Wolibórz 2011
Kolejna wyprawa - kierunek południowy zachód - Wolibórz. Znów, oszukując trochę czas, wyjechaliśmy po południu, by kolejny dzień zacząć już na miejscu, w wycieczkowym nastroju. Podróż odbyła się z małymi przygodami. Kiedy już zjechaliśmy z autostrady, okazało się, że polskie drogi już nie są takie piękne. Szczególnie, kiedy zapada ciemność i dziur w drogach nie rekompensuje widok za oknem. Gdzieś po drodze, bardziej bliżej celu niż dalej dopadła nas burza. Pierwszy raz mieliśmy okazję omijać gałęzie spadające nam pod koła. Strach jechać i strach się zatrzymać – poziom adrenaliny u nas wszystkich sięgnął zenitu.

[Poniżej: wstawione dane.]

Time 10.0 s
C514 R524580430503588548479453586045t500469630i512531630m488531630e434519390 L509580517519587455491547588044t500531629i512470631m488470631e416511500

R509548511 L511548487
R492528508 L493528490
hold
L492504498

Ponieważ przyjechaliśmy już późno w nocy, a gospodarz był na tyle miły, że zostawił nam uchyloną bramę i namiary na "ukryty" klucz otwierający drzwi wejściowe do budynku. To czekało nas jeszcze jedno wyzwanie: po ciemku odszukanie klucza, a potem odszukanie prysznica w Starym Dworze (a mały nie jest) - jak mawia klasyk: prysznic był bezcenny.
Następnego dnia mieliśmy okazję dokładnie obejrzeć sobie miejsce, do którego przybyliśmy – camping „Leśny Dwór”. Właściciele bardzo się starają, by umilić przyjezdnym pobyt. Wyrównany poziom, miejsca ułożone kaskadowo. Mały placyk zabaw dla dzieci i duże łazienki (jedyny minus, że w piwnicy dużego pałacyku, trudne do zagrzania powietrza).

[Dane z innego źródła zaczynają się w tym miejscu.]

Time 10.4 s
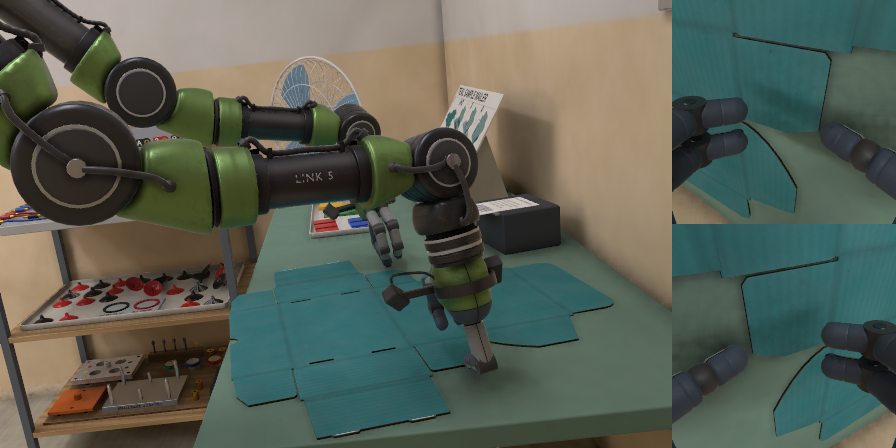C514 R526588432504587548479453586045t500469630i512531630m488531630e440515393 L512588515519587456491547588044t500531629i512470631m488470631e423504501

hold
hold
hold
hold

Po ustawieniu przyczepki w „najwłaściwszym z możliwych miejsc” i rozłożeniu namiotu (celem wyrównania temperatur wewnętrze-zewnętrze) postanowiliśmy odwiedzić „SKANSEN - MINI-ZOO” w Wambierzycach. W czasie drogi nasza córa Eda, zafascynowaną sakralną zabudową, urozmaicała nam czas, wołając z przejęciem (kiedy mijaliśmy jakiś obiekt z wieżami); Iga, bim-bom, jobać!
Skansen robi wrażenie. Jest to miejsce - stworzone siłami właściciela - w którym zgromadzone są różne sprzęty domowego użytku, przedmioty dawniej używane, monety mające wartość kolekcjonerską – wszystko w dużych ilościach. Kolejne wystawy odwiedza się, przechodząc od budynku do budynku. Miedzy nimi stoją maszyny i urządzenia, dawniej używane przez rolników i wiejskie gospodynie. Z tyłu, za głównymi zabudowaniami, funkcjonuje mini-zoo, mieszkają tu zwierzęta leśne, domowe a nawet strusie. Duża atrakcja dla dzieci.
Pogoda, mimo samej końcówki czerwca, niestety nas nie rozpieszczała.
W kolejnym dniu mieliśmy zaplanowaną wycieczkę do „Skalnego Miasta” w Czechach. Niestety spacer nie był zbyt udany, bo i temperatura nie taka, i pogoda „płacząca” - obiad też mieliśmy przymusowy, bo trzeba się było schronić przed ulewą i nagłą burzą. Miejsce godne polecenia, bo nawet przy nastrojach z „nosem na kwintę” widać było niezwykłą siłę natury, która akurat tutaj postanowiła stworzyć bajkową scenerię ze skał i roślin.
Trzeciego dnia wybraliśmy się do Kopalni Złota w Złotym Stoku. Po posileniu brzuszków wyruszyliśmy na wyprawę po odkrycie drogocennego kruszcu – znów duża frajda dla dzieciaków. W drodze powrotnej zajrzeliśmy do Twierdzy w Srebrnej Górze i już nieco zmęczeni i zmarznięci, wróciliśmy na camping.
Ostatni dzień pobytu postanowiliśmy wykorzystać na zwiedzanie atrakcji Kudowy Zdroju: Muzeum Zabawek i Kaplicy Czaszek.
Zmęczeni, ale zadowoleni, że kolejny raz udało nam się sporo zobaczyć, wróciliśmy do domu.